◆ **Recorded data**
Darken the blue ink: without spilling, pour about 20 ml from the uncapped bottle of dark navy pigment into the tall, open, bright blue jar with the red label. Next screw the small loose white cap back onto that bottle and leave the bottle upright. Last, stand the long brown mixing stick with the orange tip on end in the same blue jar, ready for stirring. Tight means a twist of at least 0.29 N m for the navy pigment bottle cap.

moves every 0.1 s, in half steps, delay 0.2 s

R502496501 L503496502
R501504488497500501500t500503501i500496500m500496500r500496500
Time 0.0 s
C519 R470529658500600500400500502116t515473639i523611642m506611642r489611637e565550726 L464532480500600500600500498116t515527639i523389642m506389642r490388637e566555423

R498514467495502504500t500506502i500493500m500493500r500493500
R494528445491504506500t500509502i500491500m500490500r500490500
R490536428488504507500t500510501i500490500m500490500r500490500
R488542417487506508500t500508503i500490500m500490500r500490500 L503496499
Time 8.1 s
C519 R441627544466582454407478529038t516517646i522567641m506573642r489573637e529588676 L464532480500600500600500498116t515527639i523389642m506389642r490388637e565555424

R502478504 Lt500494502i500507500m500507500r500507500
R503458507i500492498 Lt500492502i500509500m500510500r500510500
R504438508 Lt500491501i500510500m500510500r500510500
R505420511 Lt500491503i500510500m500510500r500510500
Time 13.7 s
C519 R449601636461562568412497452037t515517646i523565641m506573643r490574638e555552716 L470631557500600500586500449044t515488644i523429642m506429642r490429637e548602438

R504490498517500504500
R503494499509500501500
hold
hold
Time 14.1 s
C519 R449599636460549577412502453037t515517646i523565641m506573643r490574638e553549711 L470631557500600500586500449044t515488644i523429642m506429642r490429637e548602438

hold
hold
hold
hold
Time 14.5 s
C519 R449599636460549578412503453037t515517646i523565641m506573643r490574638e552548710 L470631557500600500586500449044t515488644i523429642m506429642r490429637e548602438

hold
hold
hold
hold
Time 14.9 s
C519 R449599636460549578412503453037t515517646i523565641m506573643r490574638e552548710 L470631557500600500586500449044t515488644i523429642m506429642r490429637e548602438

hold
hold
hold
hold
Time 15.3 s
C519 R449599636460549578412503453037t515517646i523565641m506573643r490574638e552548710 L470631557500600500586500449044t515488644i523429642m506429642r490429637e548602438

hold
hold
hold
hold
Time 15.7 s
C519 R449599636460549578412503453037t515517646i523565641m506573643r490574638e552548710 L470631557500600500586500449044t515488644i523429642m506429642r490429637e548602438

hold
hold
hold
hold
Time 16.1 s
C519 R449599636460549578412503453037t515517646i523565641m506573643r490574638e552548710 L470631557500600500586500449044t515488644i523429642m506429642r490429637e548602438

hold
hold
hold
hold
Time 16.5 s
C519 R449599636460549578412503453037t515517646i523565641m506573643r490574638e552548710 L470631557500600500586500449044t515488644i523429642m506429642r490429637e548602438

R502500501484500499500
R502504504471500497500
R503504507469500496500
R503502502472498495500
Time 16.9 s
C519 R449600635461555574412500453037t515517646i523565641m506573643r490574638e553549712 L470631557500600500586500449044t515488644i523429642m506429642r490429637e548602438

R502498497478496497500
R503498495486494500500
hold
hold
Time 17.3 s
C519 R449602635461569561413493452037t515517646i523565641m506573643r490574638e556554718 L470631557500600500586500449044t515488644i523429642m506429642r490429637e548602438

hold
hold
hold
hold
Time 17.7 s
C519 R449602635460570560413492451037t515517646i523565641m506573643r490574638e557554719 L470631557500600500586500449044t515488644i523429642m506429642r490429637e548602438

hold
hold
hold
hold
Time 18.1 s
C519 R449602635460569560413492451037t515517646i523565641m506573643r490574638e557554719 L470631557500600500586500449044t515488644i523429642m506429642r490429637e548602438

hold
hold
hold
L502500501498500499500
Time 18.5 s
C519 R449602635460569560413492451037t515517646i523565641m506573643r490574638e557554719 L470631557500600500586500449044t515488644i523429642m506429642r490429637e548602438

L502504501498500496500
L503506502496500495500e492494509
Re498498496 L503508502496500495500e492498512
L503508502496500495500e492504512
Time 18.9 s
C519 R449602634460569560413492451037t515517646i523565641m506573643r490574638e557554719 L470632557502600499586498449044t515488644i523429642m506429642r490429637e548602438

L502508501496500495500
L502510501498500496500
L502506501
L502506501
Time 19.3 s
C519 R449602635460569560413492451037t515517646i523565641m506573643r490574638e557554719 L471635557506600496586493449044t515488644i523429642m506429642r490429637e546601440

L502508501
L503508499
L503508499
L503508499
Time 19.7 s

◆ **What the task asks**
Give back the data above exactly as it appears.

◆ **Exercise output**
Darken the blue ink: without spilling, pour about 20 ml from the uncapped bottle of dark navy pigment into the tall, open, bright blue jar with the red label. Next screw the small loose white cap back onto that bottle and leave the bottle upright. Last, stand the long brown mixing stick with the orange tip on end in the same blue jar, ready for stirring. Tight means a twist of at least 0.29 N m for the navy pigment bottle cap.

moves every 0.1 s, in half steps, delay 0.2 s

R502496501 L503496502
R501504488497500501500t500503501i500496500m500496500r500496500
Time 0.0 s
C519 R470529658500600500400500502116t515473639i523611642m506611642r489611637e565550726 L464532480500600500600500498116t515527639i523389642m506389642r490388637e566555423

R498514467495502504500t500506502i500493500m500493500r500493500
R494528445491504506500t500509502i500491500m500490500r500490500
R490536428488504507500t500510501i500490500m500490500r500490500
R488542417487506508500t500508503i500490500m500490500r500490500 L503496499
Time 8.1 s
C519 R441627544466582454407478529038t516517646i522567641m506573642r489573637e529588676 L464532480500600500600500498116t515527639i523389642m506389642r490388637e565555424

R502478504 Lt500494502i500507500m500507500r500507500
R503458507i500492498 Lt500492502i500509500m500510500r500510500
R504438508 Lt500491501i500510500m500510500r500510500
R505420511 Lt500491503i500510500m500510500r500510500
Time 13.7 s
C519 R449601636461562568412497452037t515517646i523565641m506573643r490574638e555552716 L470631557500600500586500449044t515488644i523429642m506429642r490429637e548602438

R504490498517500504500
R503494499509500501500
hold
hold
Time 14.1 s
C519 R449599636460549577412502453037t515517646i523565641m506573643r490574638e553549711 L470631557500600500586500449044t515488644i523429642m506429642r490429637e548602438

hold
hold
hold
hold
Time 14.5 s
C519 R449599636460549578412503453037t515517646i523565641m506573643r490574638e552548710 L470631557500600500586500449044t515488644i523429642m506429642r490429637e548602438

hold
hold
hold
hold
Time 14.9 s
C519 R449599636460549578412503453037t515517646i523565641m506573643r490574638e552548710 L470631557500600500586500449044t515488644i523429642m506429642r490429637e548602438

hold
hold
hold
hold
Time 15.3 s
C519 R449599636460549578412503453037t515517646i523565641m506573643r490574638e552548710 L470631557500600500586500449044t515488644i523429642m506429642r490429637e548602438

hold
hold
hold
hold
Time 15.7 s
C519 R449599636460549578412503453037t515517646i523565641m506573643r490574638e552548710 L470631557500600500586500449044t515488644i523429642m506429642r490429637e548602438

hold
hold
hold
hold
Time 16.1 s
C519 R449599636460549578412503453037t515517646i523565641m506573643r490574638e552548710 L470631557500600500586500449044t515488644i523429642m506429642r490429637e548602438

hold
hold
hold
hold
Time 16.5 s
C519 R449599636460549578412503453037t515517646i523565641m506573643r490574638e552548710 L470631557500600500586500449044t515488644i523429642m506429642r490429637e548602438

R502500501484500499500
R502504504471500497500
R503504507469500496500
R503502502472498495500
Time 16.9 s
C519 R449600635461555574412500453037t515517646i523565641m506573643r490574638e553549712 L470631557500600500586500449044t515488644i523429642m506429642r490429637e548602438

R502498497478496497500
R503498495486494500500
hold
hold
Time 17.3 s
C519 R449602635461569561413493452037t515517646i523565641m506573643r490574638e556554718 L470631557500600500586500449044t515488644i523429642m506429642r490429637e548602438

hold
hold
hold
hold
Time 17.7 s
C519 R449602635460570560413492451037t515517646i523565641m506573643r490574638e557554719 L470631557500600500586500449044t515488644i523429642m506429642r490429637e548602438

hold
hold
hold
hold
Time 18.1 s
C519 R449602635460569560413492451037t515517646i523565641m506573643r490574638e557554719 L470631557500600500586500449044t515488644i523429642m506429642r490429637e548602438

hold
hold
hold
L502500501498500499500
Time 18.5 s
C519 R449602635460569560413492451037t515517646i523565641m506573643r490574638e557554719 L470631557500600500586500449044t515488644i523429642m506429642r490429637e548602438

L502504501498500496500
L503506502496500495500e492494509
Re498498496 L503508502496500495500e492498512
L503508502496500495500e492504512
Time 18.9 s
C519 R449602634460569560413492451037t515517646i523565641m506573643r490574638e557554719 L470632557502600499586498449044t515488644i523429642m506429642r490429637e548602438

L502508501496500495500
L502510501498500496500
L502506501
L502506501
Time 19.3 s
C519 R449602635460569560413492451037t515517646i523565641m506573643r490574638e557554719 L471635557506600496586493449044t515488644i523429642m506429642r490429637e546601440

L502508501
L503508499
L503508499
L503508499
Time 19.7 s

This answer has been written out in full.